In 2017, a redesigned poker AI, capable of both system one and system two thinking, again challenged four top human poker professionals, this time in a 120,000-hand competition with a $200,000 prize. This time, the AI won by a significant margin, surprising both the AI and poker communities. The pre-competition betting odds were heavily against the AI, even after initial wins, highlighting the unexpected nature of the victory. By the eighth day, betting shifted from predicting the winner to predicting which human would lose by the least amount.
The speaker explains that the benefit of thinking time is not exclusive to poker, citing examples such as IBM's Deep Blue (chess) and DeepMind's AlphaGo (Go). Both these groundbreaking AIs employed significant deliberation time before making each move. In fact, AlphaGo's creators found that thinking time greatly boosted its performance, elevating it from potentially losing against a human player, to beating them by a large margin.
The benefits of system two thinking extend beyond games. A study in 2021 indicated that scaling up thinking time in games by a factor of 10 was roughly equivalent to scaling up model size and training by the same factor. This highlights the potential efficiency gains from focusing on deliberation alongside traditional scaling.
The core of the argument is that the current AI paradigm relies heavily on the costly scaling of "system one training." Conversely, the "cost of querying" these models (asking a question and receiving an answer) is currently very low. The speaker proposes shifting the focus to scaling up "system two thinking", accepting a slightly higher query cost in exchange for significant performance improvements.

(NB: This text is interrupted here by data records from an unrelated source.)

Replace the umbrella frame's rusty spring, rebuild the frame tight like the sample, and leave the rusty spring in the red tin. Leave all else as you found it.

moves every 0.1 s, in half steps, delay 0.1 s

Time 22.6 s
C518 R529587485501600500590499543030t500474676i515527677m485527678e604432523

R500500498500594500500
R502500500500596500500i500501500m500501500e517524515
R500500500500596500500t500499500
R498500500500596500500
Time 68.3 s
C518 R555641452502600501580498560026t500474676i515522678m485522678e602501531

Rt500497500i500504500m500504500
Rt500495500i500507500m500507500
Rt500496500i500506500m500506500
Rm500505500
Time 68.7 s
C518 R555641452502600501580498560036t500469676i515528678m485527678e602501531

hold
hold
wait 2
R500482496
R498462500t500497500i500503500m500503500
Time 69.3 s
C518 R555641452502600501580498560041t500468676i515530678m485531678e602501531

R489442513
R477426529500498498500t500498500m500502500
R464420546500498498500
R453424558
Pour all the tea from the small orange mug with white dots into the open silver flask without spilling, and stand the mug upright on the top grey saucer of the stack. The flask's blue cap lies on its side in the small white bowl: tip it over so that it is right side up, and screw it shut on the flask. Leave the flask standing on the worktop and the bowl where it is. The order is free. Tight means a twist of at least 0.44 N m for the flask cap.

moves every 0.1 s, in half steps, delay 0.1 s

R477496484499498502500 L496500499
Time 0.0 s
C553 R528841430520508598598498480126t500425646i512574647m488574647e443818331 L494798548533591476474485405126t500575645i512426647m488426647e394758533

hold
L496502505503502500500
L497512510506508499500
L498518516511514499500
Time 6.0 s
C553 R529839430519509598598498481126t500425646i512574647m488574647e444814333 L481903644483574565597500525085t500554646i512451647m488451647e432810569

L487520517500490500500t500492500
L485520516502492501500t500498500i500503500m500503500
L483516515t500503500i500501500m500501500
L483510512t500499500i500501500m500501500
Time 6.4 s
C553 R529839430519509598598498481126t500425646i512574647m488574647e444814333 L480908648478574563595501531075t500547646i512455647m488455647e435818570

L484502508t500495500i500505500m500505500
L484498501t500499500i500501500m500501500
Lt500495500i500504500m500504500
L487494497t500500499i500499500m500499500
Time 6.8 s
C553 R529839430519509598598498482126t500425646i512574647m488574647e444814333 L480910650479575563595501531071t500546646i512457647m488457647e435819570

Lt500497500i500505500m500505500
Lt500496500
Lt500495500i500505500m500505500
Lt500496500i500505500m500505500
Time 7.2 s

The speaker highlights that OpenAI has released 01, a language model that embodies this principle. 01 takes longer to respond and costs more per query, but it benefits from being able to "think" longer before answering, much like the successful game-playing AIs. This represents a new and largely untapped dimension for scaling AI capabilities.
The speech concludes by challenging the perception that AI is simply about chatbots. The potential of AI extends to solving critical problems in various domains, such as medicine, energy, and mathematics. The speaker asks the audience if they would be willing to pay for a new cancer treatment or more efficient solar panels, even if the cost were substantial, and if the underlying technology takes time to compute. The central idea is that people are willing to accept increased computational cost and delay if it leads to a breakthrough in a high-impact field.